As he pondered the significance of the Dow hitting 13,000, he asked whether the milestone matters. "You bet it does," he replied.

Cramer said the Dow Jones Industrial Average isn't a closely watched indicator for professional investors, who tend to focus on the S&P 500, but for smaller investors, retail investors, Dow 13,000 could be significant. That's because up until now, the market rally has occurred with fairly few participants. But breaking 13,000 could be just want the little guys need to jump back in.

Cramer said that its true that stocks have been lost for more than a decade, and that volatility has been a major factor in keeping individuals out of the game. But on a longer time frame, stocks are still the best game in town when compared to bonds, U.S. treasuries and bank CDs, he noted, and with so many people indirectly invested in stocks via 401Ks, pensions and college savings accounts, all the markets need is a little boost in confidence.

Cramer remained bullish on high-yielding dividend stocks, names like Cedar Fair ( FUN) and American Electric Power ( AEP), especially given that dividends receive special tax treatments. He said that stocks might not be perfect, but they're definitely a lot better than they were.

Sky-High Bar

"If you can't beat them, own them," Cramer told viewers in his "Executive Decision" segment. Cramer spoke with Mark Papa, chairman and CEO of EOG Resources ( EOG), a stock that delivered a 28-cent-a-share earnings beat on a 55% rise in revenues last week. Shares of EOG are currently trading below where it reported those stellar numbers.

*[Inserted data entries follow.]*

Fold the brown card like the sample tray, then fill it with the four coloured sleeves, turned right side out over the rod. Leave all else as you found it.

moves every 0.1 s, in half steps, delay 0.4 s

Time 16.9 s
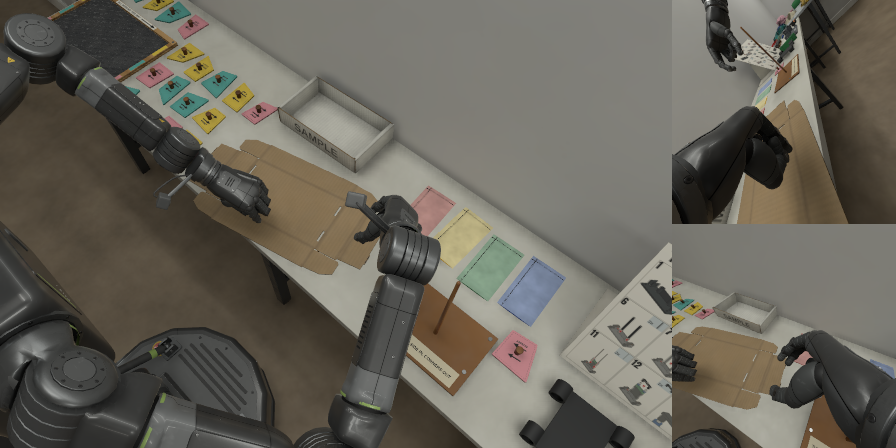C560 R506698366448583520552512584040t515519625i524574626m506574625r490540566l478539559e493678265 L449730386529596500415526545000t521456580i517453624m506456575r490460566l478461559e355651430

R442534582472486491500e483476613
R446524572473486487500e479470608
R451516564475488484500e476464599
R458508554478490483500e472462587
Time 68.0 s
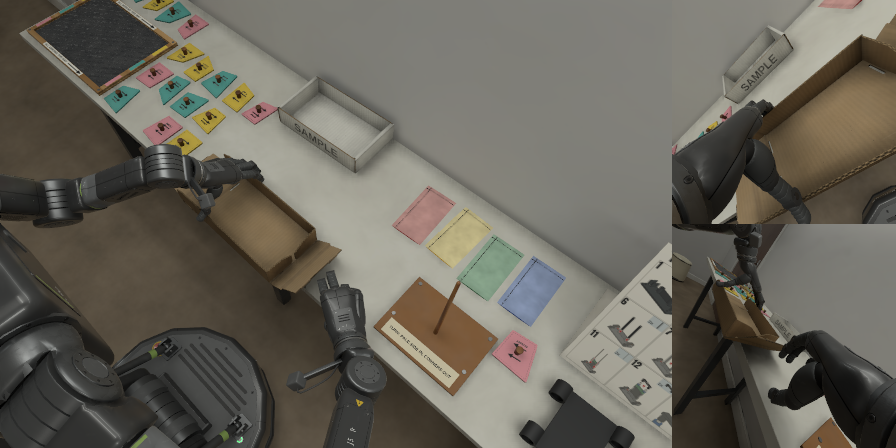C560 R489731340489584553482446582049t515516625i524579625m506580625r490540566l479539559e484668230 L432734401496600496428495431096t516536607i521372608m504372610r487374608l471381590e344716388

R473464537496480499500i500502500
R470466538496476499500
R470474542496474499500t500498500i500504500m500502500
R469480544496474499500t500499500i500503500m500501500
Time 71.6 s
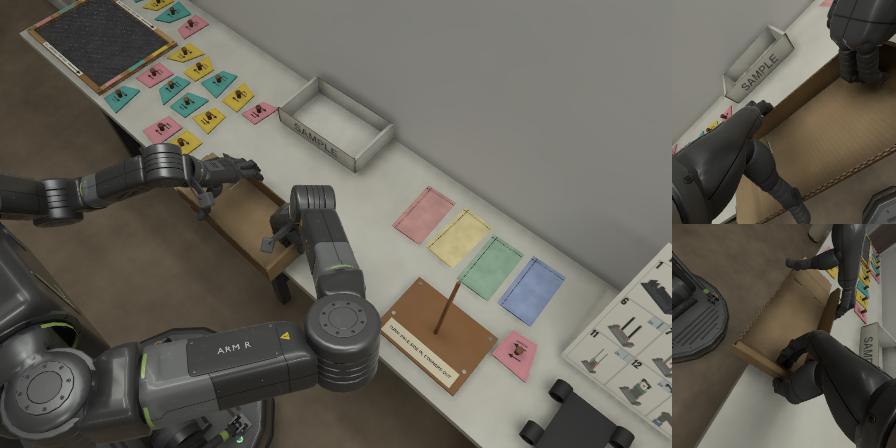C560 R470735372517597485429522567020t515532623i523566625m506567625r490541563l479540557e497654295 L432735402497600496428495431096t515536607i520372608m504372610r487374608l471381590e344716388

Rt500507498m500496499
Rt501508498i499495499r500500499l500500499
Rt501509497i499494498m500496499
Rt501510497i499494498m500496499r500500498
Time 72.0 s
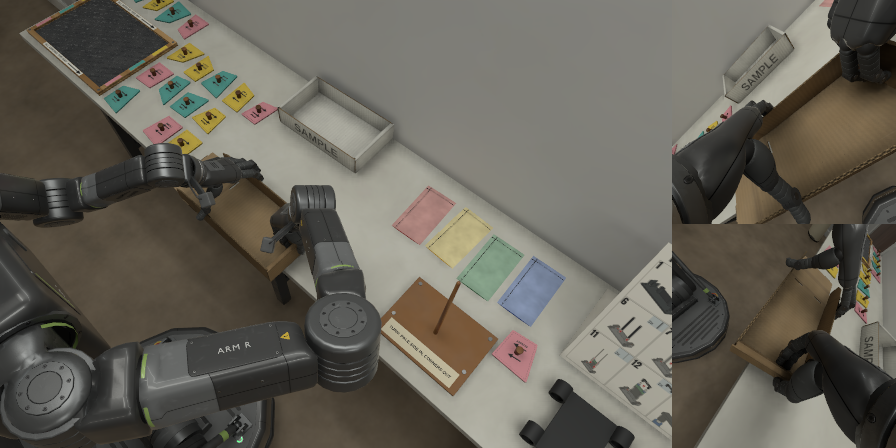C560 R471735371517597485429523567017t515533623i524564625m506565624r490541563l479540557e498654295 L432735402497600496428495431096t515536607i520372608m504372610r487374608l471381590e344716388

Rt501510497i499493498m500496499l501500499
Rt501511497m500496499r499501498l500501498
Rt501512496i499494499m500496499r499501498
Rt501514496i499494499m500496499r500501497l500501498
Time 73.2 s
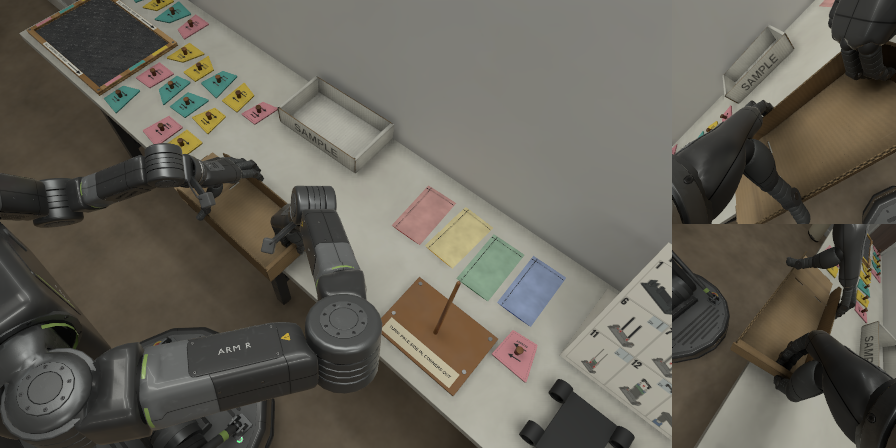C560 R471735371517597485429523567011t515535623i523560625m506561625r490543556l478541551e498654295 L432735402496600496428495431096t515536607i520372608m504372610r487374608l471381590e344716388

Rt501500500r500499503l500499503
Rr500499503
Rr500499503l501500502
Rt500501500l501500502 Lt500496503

Papa explained the drop in EOG's share price by saying the markets were expecting "sky high" earnings, but the company was only able to deliver "very high" earnings, resulting in a feeling of disappointment. He said that despite what Wall Street thinks, he's very comfortable with the company's game plan and will continue to reduce natural gas production and ramp up oil and liquids production until natural gas prices stabilize.

When asked about those falling natural gas prices, Papa remained bearish saying that he predicts another 50-cent fall in the price of the commodity over the summer months. His outlook on oil prices however, remained strong. Papa estimated the price of oil to be between $100 and $110 a barrel, barring a conflict in Iran, based simply on rising worldwide demand.

Turning back to specifics about the company, Papa said that the company's perceived funding gap is "not a big factor" given the value of the company's assets and its growth projections. He said that with oil trading at $105 a barrel and EOG's cost of production hovering at $40 a barrel, the company enjoys "pleasant gross margins."

Papa remained bullish on the outlook for U.S. oil production, saying that horizontal drilling has turned around a 40-year downtrend in U.S. production, all without government assistance.

Cramer remained bullish on EOG, telling investors that the company is still one of his favorite oil plays.

Apple's Earnings Power

In the "Off The Charts" segment, Cramer went head to head with colleague Dan Fitzpatrick over the chart of Apple ( AAPL), a stock which Cramer owns for his charitable trust, Action Alerts PLUS.

Fitzpatrick looked at a weekly chart of Apple since 2009, noting that the stock has seen accelerated buying in recent weeks, signaling a buying climax pattern. He said that Apple's rally began on weak volume, then increased in volume as the rally continued, a sign that momentum players were piling in.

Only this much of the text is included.